I hope my future cuntsucker is that tight
I think I just saw someone hide a body.
god, you should never be in the FBI. you'd give away america's secrets to any boy who asked.
I feel like I should I write an apology note to the frat for falling down stairs, passing out on the couch, and chugging the entire bottle of burnetts at semiforml last weekend. Apparently I was the main topic of discussion at their chapter meeting last night.
Hes still mad that I left the room mid-hookup to go get a pickle from the fridge.
I'm sober in pajamas at a bar. Nothing is ok about that statement.
My glasses are somewhere in your living room. Also, my underwear might be in your bathroom or on or around your porch. Sorry.
I met her dad while holding 4 empty beer bottles at the opera house. I think I made a hell of an impression.
Do me a favor? If you get with him, please lick his abs. Someone has too they're just too beautiful not to.
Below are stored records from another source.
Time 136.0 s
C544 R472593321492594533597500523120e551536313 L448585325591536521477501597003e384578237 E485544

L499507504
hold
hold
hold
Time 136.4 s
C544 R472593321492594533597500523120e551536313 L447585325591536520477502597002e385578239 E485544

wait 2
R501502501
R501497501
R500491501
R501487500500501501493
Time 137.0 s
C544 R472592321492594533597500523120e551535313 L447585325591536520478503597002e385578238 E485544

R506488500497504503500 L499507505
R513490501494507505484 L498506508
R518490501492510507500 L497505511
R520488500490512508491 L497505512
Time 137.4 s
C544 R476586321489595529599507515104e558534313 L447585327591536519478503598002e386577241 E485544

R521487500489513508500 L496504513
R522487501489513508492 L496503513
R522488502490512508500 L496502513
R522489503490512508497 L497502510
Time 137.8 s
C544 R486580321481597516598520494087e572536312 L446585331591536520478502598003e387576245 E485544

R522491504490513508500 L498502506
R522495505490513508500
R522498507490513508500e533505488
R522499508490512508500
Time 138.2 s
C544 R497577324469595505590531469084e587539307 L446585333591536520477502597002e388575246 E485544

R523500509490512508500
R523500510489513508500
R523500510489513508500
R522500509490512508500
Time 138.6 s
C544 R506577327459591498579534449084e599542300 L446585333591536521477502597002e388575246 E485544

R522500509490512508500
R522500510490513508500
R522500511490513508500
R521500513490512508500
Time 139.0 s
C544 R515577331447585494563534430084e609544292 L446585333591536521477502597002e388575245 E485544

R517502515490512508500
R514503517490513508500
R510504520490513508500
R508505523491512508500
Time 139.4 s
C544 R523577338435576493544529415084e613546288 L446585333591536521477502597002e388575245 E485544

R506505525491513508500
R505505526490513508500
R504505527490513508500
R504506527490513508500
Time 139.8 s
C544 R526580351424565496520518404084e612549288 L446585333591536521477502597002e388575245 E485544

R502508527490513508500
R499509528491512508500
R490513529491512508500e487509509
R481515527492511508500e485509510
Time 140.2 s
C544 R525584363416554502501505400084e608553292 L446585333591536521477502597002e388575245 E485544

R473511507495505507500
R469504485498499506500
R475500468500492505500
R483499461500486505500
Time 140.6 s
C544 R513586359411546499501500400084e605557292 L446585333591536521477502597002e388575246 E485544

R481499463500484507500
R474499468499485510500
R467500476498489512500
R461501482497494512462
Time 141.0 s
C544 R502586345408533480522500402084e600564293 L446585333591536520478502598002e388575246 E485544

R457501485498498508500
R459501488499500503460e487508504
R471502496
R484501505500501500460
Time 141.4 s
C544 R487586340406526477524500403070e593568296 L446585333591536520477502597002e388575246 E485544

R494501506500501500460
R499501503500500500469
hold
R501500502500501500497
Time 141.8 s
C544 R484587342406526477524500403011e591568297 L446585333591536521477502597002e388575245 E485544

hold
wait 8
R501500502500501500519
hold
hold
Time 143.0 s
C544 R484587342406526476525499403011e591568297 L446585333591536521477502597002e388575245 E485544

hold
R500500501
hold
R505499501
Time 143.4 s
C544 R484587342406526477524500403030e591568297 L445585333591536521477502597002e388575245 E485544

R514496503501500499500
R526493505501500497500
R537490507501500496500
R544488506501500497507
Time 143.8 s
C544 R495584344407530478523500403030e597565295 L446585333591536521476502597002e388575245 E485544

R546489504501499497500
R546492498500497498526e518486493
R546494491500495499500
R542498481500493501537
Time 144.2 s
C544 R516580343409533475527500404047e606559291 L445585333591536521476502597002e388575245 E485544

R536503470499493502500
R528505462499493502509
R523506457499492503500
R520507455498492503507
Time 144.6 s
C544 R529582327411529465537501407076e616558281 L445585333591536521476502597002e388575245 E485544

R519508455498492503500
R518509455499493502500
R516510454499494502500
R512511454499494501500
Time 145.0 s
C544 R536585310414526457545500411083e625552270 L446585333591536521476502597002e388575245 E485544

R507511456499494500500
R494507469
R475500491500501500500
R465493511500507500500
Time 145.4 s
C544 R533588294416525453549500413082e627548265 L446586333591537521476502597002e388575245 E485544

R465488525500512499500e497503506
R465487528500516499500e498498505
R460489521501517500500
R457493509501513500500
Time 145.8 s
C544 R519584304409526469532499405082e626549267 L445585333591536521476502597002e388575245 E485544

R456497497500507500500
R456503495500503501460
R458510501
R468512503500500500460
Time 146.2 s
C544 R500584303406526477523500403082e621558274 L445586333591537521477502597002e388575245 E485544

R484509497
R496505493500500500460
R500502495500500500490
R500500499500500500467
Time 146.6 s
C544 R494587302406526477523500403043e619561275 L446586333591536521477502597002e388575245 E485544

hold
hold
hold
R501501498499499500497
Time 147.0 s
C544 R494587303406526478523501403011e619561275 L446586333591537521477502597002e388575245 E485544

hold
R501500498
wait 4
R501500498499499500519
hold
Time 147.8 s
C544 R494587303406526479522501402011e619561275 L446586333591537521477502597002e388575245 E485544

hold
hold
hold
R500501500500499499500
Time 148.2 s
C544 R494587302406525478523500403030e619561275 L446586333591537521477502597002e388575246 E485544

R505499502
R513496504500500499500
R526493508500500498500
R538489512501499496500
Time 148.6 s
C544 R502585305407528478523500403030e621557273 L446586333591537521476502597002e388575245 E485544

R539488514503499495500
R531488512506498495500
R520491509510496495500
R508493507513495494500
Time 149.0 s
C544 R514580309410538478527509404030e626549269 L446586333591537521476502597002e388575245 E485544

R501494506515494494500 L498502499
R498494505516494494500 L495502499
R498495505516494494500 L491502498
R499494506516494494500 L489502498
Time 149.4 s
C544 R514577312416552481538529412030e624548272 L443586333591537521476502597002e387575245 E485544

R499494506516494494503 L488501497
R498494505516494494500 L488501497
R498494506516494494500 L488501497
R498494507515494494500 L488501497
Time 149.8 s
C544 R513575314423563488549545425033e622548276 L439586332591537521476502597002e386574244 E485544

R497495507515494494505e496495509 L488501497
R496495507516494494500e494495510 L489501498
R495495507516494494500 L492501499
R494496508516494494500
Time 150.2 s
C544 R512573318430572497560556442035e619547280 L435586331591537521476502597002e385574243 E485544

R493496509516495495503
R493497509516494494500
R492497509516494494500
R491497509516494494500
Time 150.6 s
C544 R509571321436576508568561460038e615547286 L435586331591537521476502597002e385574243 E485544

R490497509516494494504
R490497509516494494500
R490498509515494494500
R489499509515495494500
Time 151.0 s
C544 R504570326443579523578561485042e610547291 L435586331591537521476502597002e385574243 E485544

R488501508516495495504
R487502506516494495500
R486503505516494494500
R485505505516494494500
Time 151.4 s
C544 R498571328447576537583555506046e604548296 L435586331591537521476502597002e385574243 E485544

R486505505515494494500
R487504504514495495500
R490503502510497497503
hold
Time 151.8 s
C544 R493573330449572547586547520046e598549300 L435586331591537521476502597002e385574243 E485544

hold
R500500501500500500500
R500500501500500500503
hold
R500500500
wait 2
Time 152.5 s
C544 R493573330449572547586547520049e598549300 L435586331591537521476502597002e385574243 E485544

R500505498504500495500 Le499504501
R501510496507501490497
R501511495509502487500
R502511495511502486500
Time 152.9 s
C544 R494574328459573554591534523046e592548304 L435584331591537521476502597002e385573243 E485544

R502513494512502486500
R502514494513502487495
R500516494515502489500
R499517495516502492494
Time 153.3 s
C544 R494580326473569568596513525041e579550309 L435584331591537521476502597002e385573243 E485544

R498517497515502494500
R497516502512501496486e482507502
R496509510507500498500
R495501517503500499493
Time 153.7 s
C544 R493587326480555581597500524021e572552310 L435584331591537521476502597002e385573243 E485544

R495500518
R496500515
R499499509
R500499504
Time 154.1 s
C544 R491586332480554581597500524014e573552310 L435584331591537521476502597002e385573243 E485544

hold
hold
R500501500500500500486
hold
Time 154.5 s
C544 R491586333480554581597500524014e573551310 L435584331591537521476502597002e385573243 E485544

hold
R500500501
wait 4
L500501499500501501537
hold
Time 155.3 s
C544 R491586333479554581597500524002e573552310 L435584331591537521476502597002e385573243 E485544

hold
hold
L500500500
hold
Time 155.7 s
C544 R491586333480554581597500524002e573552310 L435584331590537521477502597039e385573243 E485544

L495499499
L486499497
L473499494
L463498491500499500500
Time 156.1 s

He caught a cramp during sex and I was like "do you want me to get you a banana?" And he responded with "I'll give you a banana" and kept going. I'm marrying him.
I was blacked out when we met, so basically this will be a blind date.
Omg my brain. Most recent thought: I fucking prayed in the bathroom that the other girl would leave. Prayed to Jesus
You can't go around chasing people and screaming JUST LET ME LOVE YOU. We're in a public place.
There is a dude with blue hair and a samurai sword and another dude dressed as Dead Pool. I daresay standard social conventions are not applicable in this environment.
What part of “the stripper has a gun, we need to leave” is confusing you? She’s drunk, she’s fucking crazy and NOW SHE’S PACKING HEAT!
I’m not saying you’re wrong, I’m just saying he’s denying what you’re saying.